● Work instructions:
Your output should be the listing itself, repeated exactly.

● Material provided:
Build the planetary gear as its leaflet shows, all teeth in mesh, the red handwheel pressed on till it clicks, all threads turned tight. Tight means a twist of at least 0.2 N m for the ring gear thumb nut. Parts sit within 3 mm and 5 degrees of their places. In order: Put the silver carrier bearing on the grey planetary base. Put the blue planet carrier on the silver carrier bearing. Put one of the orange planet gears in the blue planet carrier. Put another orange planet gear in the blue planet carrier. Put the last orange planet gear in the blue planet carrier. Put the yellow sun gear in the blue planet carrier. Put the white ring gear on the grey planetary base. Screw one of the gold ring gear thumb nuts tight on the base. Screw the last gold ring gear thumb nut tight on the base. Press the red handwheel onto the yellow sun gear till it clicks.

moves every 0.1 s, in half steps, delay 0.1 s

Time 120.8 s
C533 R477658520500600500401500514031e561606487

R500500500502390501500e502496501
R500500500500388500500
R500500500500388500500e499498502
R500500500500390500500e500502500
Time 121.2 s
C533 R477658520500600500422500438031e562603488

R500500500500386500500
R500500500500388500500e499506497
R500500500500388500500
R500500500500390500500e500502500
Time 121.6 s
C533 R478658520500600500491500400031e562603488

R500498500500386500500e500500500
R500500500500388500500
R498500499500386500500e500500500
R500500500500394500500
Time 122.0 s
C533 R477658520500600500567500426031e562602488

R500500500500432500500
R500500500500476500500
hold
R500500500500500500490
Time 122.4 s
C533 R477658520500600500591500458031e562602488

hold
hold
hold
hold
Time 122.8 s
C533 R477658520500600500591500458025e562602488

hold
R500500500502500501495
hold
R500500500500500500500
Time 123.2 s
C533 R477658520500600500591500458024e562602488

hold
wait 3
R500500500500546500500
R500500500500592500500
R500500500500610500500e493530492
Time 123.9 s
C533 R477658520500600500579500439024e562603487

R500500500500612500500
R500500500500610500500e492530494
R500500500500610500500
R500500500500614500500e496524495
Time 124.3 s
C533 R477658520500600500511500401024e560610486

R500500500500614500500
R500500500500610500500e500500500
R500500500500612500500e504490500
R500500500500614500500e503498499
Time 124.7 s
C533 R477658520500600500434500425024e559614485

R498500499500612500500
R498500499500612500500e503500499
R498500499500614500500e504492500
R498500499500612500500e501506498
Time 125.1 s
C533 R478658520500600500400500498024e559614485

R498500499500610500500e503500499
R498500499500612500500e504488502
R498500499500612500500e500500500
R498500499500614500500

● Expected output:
Build the planetary gear as its leaflet shows, all teeth in mesh, the red handwheel pressed on till it clicks, all threads turned tight. Tight means a twist of at least 0.2 N m for the ring gear thumb nut. Parts sit within 3 mm and 5 degrees of their places. In order: Put the silver carrier bearing on the grey planetary base. Put the blue planet carrier on the silver carrier bearing. Put one of the orange planet gears in the blue planet carrier. Put another orange planet gear in the blue planet carrier. Put the last orange planet gear in the blue planet carrier. Put the yellow sun gear in the blue planet carrier. Put the white ring gear on the grey planetary base. Screw one of the gold ring gear thumb nuts tight on the base. Screw the last gold ring gear thumb nut tight on the base. Press the red handwheel onto the yellow sun gear till it clicks.

moves every 0.1 s, in half steps, delay 0.1 s

Time 120.8 s
C533 R477658520500600500401500514031e561606487

R500500500502390501500e502496501
R500500500500388500500
R500500500500388500500e499498502
R500500500500390500500e500502500
Time 121.2 s
C533 R477658520500600500422500438031e562603488

R500500500500386500500
R500500500500388500500e499506497
R500500500500388500500
R500500500500390500500e500502500
Time 121.6 s
C533 R478658520500600500491500400031e562603488

R500498500500386500500e500500500
R500500500500388500500
R498500499500386500500e500500500
R500500500500394500500
Time 122.0 s
C533 R477658520500600500567500426031e562602488

R500500500500432500500
R500500500500476500500
hold
R500500500500500500490
Time 122.4 s
C533 R477658520500600500591500458031e562602488

hold
hold
hold
hold
Time 122.8 s
C533 R477658520500600500591500458025e562602488

hold
R500500500502500501495
hold
R500500500500500500500
Time 123.2 s
C533 R477658520500600500591500458024e562602488

hold
wait 3
R500500500500546500500
R500500500500592500500
R500500500500610500500e493530492
Time 123.9 s
C533 R477658520500600500579500439024e562603487

R500500500500612500500
R500500500500610500500e492530494
R500500500500610500500
R500500500500614500500e496524495
Time 124.3 s
C533 R477658520500600500511500401024e560610486

R500500500500614500500
R500500500500610500500e500500500
R500500500500612500500e504490500
R500500500500614500500e503498499
Time 124.7 s
C533 R477658520500600500434500425024e559614485

R498500499500612500500
R498500499500612500500e503500499
R498500499500614500500e504492500
R498500499500612500500e501506498
Time 125.1 s
C533 R478658520500600500400500498024e559614485

R498500499500610500500e503500499
R498500499500612500500e504488502
R498500499500612500500e500500500
R498500499500614500500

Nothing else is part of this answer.